The Water You Swim In
You can't see your own company — you're standing inside it. The method for finally looking at the business that's actually there.
It's late, and you're still at your desk.
The team went home hours ago. You're sitting with a decision you've reopened four times this month and still can't make — and the honest reason isn't that you're missing information. You have too much of it. Every option looks half-right. So you close the laptop again, tell yourself you'll see it clearly in the morning, and you don't.
Underneath that, quieter, is something you don't say out loud. You're working harder than you ever have, and it isn't translating. From the outside the company looks fine — people assume you've got it figured out — and you can't shake the feeling that something is slightly off. Not broken. Just off. And you can't put your finger on where.
You've diagnosed it a dozen times. A focus problem. A team problem. A strategy problem. You've tried working longer, hiring ahead of the need, reading the right books, running the offsite.
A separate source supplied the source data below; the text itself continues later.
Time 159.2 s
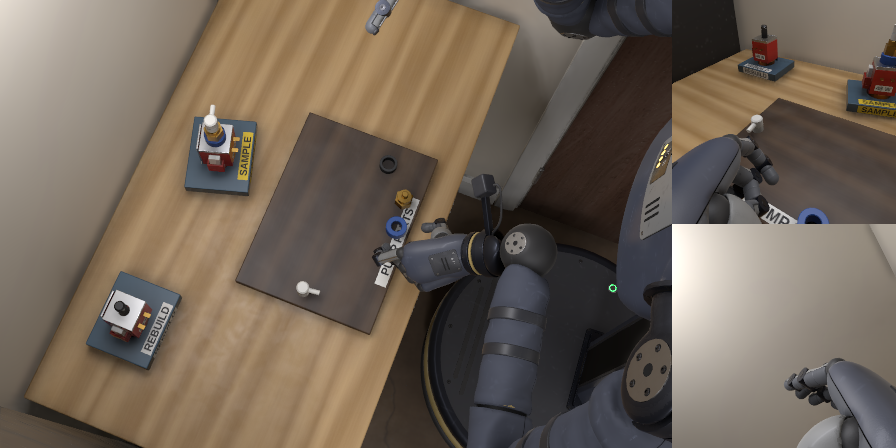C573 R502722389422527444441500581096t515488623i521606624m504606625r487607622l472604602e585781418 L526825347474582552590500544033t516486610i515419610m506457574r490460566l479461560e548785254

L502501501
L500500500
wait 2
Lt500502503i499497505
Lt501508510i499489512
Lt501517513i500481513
It helps for a week, and then the same fog rolls back in.
Here's what I think is actually going on — and it's stranger, and far more fixable, than any of those. You can't see your own company. Not because you aren't smart enough or close enough. Because you're too close. You're inside it. And almost everything that's been quietly grinding you down traces back to that one fact.
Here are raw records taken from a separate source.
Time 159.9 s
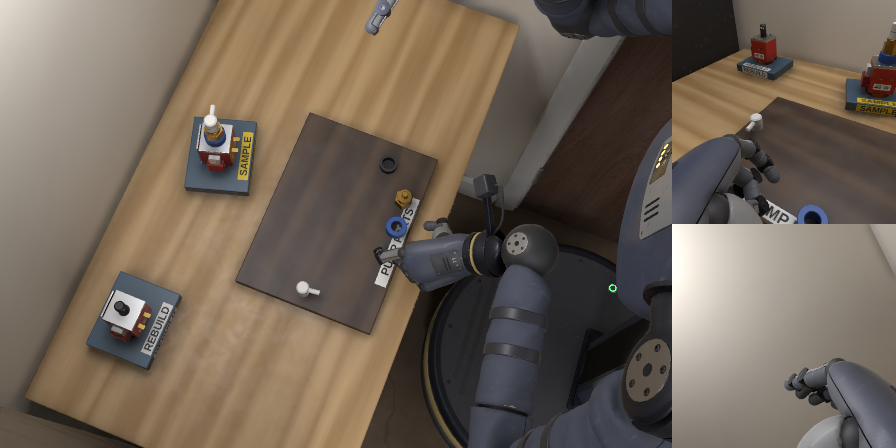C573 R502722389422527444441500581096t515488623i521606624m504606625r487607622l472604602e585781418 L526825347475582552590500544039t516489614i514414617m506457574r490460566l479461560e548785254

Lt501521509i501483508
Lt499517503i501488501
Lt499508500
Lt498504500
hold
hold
There's an old story about a young fish who gets asked by an older one, "How's the water?" — and swims on, puzzled, until he finally turns to a friend and asks, "What the hell is water?" He can't see it. It's the one thing he's never been outside of.
That's you and your company. The thing you move through every waking hour, the one you'd swear you know better than anyone alive, is the one thing you cannot see — because you have never once stood outside it. What you call knowing my business is mostly fluency in the story you tell about it. The story isn't a lie. It's just not the same thing as the water. And the gap between the two is where your decision-that-won't-resolve is hiding. Where the perfect hire keeps not fitting. Where the exhaustion comes from.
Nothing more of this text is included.